Benghazi Bombshell: No Evidence of Obama’s ‘Three Directives’

Obama oval office finger point (Pete Souza / White House)

The House Select Committee on Benghazi report contains at least one major bombshell: the committee found no evidence of the “three directives” that President Barack Obama claimed he issued when he first learned about the ongoing terror attack.

Neither the committee’s official report, nor the Democrats’ dissenting minority report, mentions the “three directives.” (In fact, President Obama barely features in the Democrats’ report at all, as if someone else were Commander-in-Chief that evening.)
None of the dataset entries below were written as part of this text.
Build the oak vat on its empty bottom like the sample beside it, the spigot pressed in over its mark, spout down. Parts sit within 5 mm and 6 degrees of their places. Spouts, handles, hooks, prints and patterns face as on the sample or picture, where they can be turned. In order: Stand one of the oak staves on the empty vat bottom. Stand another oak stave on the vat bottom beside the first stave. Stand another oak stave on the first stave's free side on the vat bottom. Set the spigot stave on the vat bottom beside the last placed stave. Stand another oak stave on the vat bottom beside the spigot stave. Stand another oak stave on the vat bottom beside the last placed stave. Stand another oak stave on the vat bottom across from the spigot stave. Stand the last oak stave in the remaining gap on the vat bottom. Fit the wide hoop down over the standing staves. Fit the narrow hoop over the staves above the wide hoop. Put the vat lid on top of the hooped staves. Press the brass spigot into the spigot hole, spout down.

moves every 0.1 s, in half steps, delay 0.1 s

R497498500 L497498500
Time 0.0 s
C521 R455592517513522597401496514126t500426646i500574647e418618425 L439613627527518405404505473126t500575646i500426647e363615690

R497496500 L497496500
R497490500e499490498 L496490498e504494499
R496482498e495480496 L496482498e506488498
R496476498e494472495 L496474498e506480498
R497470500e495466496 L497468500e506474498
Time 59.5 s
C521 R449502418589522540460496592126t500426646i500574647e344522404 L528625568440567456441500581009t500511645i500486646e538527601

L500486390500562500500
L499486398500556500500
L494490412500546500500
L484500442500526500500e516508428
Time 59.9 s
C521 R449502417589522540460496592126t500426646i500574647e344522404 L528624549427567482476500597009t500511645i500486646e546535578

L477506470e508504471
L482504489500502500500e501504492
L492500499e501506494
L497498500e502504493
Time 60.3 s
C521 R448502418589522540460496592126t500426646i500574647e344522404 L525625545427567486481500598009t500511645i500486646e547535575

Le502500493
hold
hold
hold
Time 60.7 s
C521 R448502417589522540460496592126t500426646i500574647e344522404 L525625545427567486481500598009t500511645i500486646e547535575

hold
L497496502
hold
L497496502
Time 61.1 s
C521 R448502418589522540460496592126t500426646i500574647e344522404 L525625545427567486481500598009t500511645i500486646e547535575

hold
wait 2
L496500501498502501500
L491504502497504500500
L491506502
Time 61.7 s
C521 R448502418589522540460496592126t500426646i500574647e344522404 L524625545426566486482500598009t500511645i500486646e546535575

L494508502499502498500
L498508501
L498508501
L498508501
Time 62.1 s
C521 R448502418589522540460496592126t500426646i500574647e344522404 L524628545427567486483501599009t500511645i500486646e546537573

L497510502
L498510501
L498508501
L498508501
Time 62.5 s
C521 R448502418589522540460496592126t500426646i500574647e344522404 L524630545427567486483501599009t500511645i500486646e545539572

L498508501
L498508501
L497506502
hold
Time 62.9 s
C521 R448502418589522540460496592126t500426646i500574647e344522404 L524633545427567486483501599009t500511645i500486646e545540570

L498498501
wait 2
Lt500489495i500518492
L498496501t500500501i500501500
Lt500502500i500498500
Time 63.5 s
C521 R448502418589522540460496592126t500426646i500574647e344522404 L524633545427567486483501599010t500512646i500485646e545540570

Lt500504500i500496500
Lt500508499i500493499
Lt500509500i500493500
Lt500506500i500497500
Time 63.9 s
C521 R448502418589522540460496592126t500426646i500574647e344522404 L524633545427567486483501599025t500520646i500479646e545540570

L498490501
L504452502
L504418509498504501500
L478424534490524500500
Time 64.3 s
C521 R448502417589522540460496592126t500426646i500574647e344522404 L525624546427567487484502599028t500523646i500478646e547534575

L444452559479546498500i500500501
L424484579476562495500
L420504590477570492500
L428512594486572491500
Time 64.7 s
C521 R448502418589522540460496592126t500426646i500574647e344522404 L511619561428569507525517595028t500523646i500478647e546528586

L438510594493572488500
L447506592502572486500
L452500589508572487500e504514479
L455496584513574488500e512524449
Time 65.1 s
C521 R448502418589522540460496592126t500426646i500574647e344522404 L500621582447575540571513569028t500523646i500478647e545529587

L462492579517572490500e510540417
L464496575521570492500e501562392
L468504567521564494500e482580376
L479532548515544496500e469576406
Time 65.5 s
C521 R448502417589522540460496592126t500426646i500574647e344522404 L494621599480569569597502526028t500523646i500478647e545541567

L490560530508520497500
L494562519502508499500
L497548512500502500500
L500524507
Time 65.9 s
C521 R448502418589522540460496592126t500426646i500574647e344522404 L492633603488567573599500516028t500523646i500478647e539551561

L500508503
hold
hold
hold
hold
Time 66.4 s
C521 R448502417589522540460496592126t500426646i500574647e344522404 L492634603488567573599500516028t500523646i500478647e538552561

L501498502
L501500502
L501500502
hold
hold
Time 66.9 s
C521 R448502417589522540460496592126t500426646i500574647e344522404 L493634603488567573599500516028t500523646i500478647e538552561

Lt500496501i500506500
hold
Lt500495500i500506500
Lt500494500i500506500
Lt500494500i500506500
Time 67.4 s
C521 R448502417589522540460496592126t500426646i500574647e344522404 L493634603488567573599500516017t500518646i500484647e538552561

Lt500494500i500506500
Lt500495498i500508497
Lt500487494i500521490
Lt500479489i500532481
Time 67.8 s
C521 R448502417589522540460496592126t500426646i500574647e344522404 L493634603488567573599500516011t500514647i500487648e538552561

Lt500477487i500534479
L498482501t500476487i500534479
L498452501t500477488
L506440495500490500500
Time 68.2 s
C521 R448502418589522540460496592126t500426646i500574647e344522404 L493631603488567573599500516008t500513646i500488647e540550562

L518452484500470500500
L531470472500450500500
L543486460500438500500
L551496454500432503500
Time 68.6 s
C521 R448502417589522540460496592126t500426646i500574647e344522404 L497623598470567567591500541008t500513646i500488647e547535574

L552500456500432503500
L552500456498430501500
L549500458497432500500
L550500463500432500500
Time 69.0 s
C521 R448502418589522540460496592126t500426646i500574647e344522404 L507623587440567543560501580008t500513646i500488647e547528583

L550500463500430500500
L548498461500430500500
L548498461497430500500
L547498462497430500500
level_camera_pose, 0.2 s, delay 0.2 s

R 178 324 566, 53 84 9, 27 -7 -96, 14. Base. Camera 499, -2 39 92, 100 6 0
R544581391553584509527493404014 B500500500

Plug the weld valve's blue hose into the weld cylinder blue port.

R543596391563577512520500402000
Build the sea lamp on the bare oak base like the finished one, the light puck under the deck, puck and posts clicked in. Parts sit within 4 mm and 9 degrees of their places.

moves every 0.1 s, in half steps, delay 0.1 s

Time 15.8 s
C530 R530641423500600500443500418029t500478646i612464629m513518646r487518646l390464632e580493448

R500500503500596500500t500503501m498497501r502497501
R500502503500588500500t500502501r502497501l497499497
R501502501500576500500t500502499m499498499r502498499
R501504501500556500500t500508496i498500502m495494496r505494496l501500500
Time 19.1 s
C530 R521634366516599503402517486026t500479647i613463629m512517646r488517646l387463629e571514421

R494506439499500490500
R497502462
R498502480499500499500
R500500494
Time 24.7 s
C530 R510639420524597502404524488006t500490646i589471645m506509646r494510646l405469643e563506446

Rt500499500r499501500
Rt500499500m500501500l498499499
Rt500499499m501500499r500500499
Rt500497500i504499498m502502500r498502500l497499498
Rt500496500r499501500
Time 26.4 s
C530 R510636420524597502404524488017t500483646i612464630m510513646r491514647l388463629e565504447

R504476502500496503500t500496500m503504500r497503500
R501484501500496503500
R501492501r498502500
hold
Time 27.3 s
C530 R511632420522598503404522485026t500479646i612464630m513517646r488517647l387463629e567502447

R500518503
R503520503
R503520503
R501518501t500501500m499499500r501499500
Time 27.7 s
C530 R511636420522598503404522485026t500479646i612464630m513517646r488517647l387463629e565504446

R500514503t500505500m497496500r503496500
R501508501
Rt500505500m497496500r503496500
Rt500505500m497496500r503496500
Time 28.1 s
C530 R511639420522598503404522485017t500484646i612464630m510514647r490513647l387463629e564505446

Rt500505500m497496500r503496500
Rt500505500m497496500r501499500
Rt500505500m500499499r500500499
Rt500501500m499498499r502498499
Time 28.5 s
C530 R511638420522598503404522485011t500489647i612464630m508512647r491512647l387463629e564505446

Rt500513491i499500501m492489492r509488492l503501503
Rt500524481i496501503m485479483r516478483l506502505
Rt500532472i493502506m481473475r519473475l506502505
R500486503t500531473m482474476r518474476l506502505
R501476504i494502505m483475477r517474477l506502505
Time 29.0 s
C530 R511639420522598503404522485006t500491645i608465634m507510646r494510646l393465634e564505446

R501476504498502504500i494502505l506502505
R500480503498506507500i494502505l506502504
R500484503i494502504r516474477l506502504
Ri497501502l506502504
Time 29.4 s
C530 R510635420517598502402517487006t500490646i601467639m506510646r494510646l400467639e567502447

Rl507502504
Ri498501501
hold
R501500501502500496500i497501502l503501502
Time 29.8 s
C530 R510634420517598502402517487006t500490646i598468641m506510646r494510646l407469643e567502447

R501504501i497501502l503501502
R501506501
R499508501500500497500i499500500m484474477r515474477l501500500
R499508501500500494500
The Democrats’ report does mention a general instruction that Obama gave to Secretary of Defense Leon Panetta and Joint Chiefs of Staff Chair General Martin Dempsey when they met shortly after the attacks began on Sep. 11, 2012: “[T]he President made clear that we ought to use all of the resources at our disposal to try to make sure we did everything possible to try to save lives there,” Panetta said.

However, that “ought” is a suggestion — not an instruction, nor an order or a directive, much less three directives.

Obama made the “three directives” claim in October 2012 when asked about what he did during Benghazi by a local reporter in Denver — who evidently had more interest in the facts than the Beltway media:

I gave three very clear directives. Number one, make sure we are securing our personnel and that we are doing whatever we need to. Number two, we are going to investigate exactly what happened and make sure it doesn’t happen again. Number three, find out who did this so we can bring them to justice.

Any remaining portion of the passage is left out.